Students just starting the school year will forever remember the COVID-19 pandemic as the time when everything was different. In an effort to capture this monumental moment in history, 7th grade history teacher Anthony Shaker asked his students to share their experience of living through this unique time in a project called The New Normal.
Students played the role of historian and documented the state of the world in response to the pandemic. In addition to reflecting on their personal experiences, students collected artifacts, took photos and conducted interviews with family and friends to demonstrate the vast impact of the pandemic on the community.
The students’ interpretation of the project led to a variety of reflections and visual presentations, which they created on Adobe Spark. This program allows students to be creative and design a Web page filled with their own customized text, photos and effects.

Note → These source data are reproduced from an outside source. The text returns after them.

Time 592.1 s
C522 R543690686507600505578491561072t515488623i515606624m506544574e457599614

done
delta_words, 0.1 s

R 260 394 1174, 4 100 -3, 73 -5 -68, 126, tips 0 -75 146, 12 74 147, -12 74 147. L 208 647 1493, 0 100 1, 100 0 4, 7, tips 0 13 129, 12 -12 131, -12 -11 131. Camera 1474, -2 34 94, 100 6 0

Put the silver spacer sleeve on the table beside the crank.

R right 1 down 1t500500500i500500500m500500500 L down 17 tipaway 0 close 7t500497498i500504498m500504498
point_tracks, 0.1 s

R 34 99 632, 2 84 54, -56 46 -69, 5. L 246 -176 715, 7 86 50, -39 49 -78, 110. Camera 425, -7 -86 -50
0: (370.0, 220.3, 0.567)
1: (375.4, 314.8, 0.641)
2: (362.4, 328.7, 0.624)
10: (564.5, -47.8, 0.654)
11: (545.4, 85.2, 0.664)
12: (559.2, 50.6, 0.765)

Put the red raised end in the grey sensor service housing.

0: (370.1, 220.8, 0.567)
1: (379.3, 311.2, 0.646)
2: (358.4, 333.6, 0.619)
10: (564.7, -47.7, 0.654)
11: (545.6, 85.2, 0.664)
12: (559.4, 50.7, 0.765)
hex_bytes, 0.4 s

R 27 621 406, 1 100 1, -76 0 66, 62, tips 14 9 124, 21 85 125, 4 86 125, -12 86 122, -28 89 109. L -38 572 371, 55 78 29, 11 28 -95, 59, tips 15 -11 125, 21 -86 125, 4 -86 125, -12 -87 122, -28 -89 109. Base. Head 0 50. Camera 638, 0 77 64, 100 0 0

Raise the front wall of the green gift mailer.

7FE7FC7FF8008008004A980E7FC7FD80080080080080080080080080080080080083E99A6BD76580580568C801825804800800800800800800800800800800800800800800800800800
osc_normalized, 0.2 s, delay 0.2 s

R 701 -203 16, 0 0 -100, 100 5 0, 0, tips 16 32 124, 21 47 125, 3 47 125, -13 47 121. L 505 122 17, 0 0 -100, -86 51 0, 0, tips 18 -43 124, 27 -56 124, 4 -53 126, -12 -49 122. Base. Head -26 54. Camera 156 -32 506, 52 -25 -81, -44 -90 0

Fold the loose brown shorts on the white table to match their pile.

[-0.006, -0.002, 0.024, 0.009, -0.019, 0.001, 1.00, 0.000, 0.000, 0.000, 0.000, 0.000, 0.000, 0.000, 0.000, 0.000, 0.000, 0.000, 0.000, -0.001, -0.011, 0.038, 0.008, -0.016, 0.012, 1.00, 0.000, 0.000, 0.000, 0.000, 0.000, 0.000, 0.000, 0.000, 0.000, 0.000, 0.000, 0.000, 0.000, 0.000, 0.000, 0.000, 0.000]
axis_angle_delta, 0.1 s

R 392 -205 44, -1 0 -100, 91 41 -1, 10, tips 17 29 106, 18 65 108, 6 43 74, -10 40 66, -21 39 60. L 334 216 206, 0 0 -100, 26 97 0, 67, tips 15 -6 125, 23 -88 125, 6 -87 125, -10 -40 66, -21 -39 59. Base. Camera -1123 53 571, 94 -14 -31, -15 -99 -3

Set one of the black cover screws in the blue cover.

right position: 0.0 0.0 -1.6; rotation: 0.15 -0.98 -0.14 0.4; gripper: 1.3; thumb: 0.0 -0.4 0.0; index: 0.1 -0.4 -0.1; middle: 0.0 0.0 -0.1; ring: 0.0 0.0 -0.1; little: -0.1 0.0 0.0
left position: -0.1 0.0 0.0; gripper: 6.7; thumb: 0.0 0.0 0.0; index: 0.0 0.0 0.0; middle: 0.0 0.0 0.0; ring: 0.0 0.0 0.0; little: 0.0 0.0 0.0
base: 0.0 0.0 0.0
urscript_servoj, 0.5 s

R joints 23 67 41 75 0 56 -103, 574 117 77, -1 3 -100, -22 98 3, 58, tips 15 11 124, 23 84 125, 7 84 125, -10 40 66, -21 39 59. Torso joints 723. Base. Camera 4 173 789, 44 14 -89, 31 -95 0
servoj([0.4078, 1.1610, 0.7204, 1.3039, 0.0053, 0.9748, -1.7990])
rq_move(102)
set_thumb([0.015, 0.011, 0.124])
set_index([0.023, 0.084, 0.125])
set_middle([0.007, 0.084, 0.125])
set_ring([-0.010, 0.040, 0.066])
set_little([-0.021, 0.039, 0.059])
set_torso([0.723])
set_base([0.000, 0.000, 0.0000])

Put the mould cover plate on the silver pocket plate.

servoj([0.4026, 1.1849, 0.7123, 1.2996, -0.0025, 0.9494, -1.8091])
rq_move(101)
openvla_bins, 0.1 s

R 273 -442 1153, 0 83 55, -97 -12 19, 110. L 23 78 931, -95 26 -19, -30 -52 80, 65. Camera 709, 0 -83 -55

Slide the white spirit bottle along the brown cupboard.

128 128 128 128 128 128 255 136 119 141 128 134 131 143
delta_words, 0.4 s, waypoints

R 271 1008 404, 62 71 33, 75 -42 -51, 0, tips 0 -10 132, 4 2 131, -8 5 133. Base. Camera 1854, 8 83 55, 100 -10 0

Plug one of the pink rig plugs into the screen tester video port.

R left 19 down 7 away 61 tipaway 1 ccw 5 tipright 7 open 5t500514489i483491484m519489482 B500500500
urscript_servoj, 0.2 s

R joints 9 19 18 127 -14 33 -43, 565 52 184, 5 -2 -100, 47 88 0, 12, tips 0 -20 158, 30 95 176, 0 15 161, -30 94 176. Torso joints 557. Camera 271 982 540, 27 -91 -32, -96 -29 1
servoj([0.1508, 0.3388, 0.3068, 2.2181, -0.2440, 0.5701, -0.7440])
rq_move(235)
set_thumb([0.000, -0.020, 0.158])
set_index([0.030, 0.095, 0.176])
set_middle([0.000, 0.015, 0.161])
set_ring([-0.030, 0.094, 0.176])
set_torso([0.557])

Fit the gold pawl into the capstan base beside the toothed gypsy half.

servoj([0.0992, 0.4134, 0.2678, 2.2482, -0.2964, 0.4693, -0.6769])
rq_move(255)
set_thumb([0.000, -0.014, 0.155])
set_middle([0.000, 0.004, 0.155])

Several projects featured photos of masks, computer screens using Zoom and signs encouraging social distancing. Many students commented on the adjustment to taking daily temperature screenings, sitting in new classroom settings and cleaning their desks with sanitizing wipes every afternoon. While these new restrictions seemed daunting initially, students are adjusting to their “new normal.”
“One of my last feelings was that it felt unreal that I was back at school, with friends and teachers, but it didn’t feel wrong in any way,” said one student, “like we were meant to do school like this the whole time.”
The New Normal has helped students understand how history can shape individual and shared experiences as they explore their own and others’ perspectives. In a time when uncertainty and ambiguity are challenging the world, The New Normal encourages students to engage in healthy discussion and reflection about their surroundings.
Shaker said, “I thought it was important, as a way to introduce what history is and what historians do, to have the students create their own historical record of this moment. Sometimes important moments occur slowly or can come out of nowhere, but we know this moment is monumental. Secondly, I thought it would be a good exercise for the students to do this work as a way to process their emotions and feelings from being in school during a global pandemic. I know that it has been helpful for me as a way to get to know them as learners and as people, along with helping me process what it has been like to teach during this moment.”